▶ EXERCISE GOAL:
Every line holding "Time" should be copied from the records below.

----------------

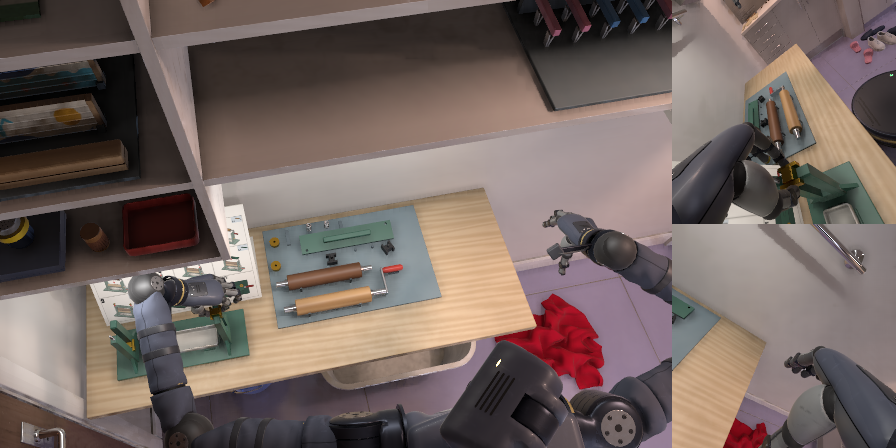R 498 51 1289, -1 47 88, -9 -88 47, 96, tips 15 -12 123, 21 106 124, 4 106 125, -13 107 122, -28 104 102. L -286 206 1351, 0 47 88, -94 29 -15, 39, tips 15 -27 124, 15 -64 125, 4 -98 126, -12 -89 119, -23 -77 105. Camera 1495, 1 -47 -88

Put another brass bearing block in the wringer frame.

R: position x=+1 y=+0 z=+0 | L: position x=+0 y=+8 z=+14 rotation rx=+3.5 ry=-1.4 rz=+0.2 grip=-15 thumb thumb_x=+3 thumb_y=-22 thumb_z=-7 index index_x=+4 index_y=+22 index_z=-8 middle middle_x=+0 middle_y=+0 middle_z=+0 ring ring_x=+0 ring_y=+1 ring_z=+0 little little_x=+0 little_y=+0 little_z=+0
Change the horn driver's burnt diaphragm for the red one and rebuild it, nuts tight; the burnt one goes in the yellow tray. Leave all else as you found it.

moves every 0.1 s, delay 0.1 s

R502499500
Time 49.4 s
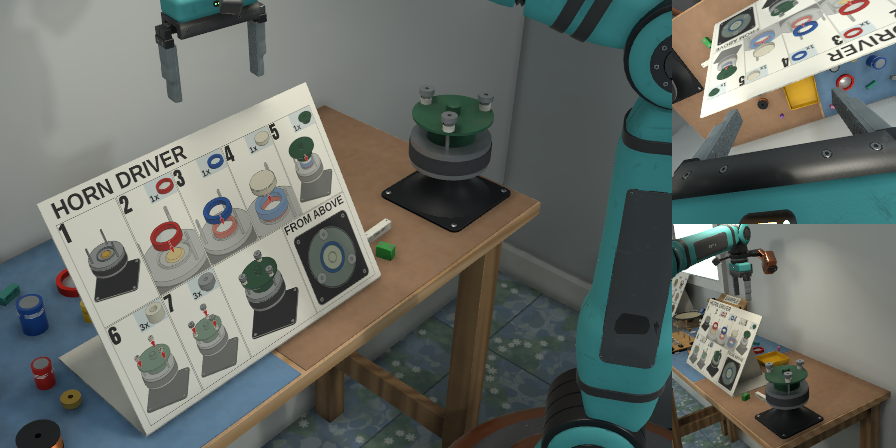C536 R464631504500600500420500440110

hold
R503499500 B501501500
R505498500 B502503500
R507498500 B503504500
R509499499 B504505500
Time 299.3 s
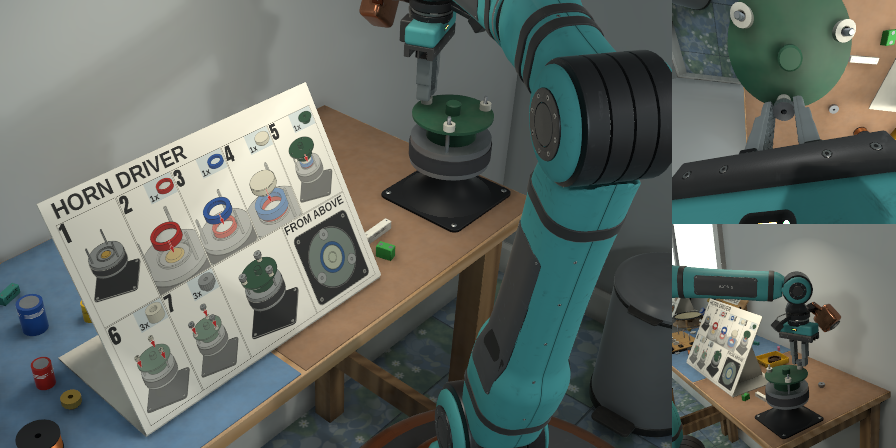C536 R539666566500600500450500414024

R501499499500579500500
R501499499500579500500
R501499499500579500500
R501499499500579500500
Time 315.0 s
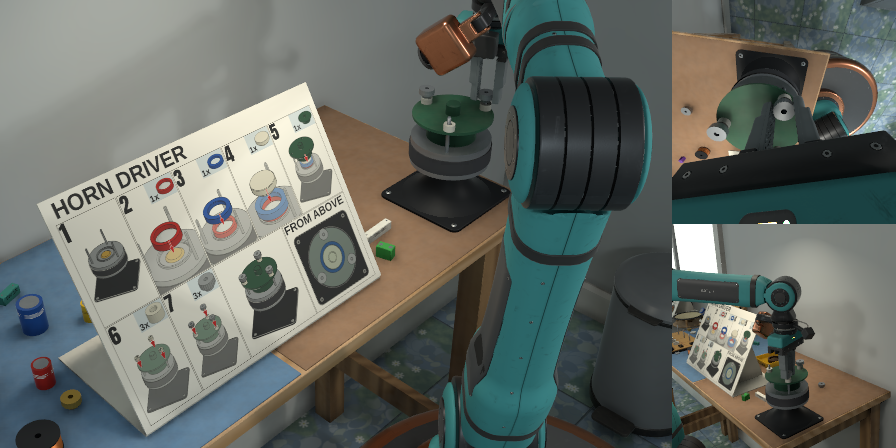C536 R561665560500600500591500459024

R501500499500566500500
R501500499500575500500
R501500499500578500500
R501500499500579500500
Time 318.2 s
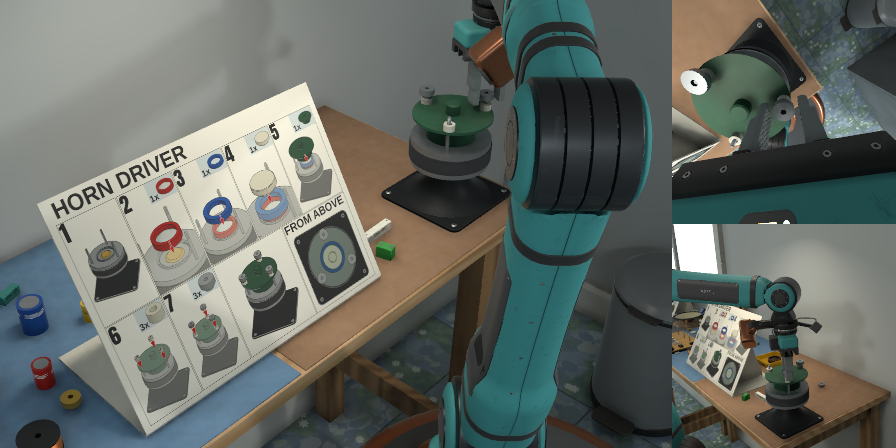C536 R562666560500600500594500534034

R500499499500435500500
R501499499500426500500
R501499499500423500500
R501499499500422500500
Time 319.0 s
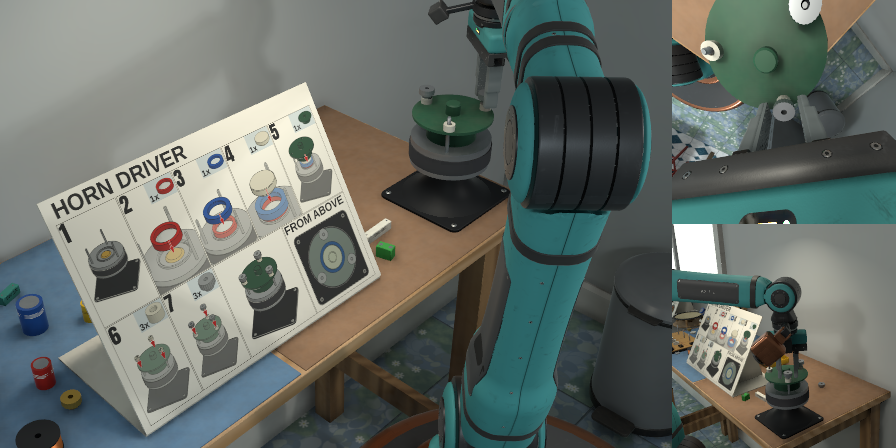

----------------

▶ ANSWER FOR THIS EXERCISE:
Time 49.4 s
Time 299.3 s
Time 315.0 s
Time 318.2 s
Time 319.0 s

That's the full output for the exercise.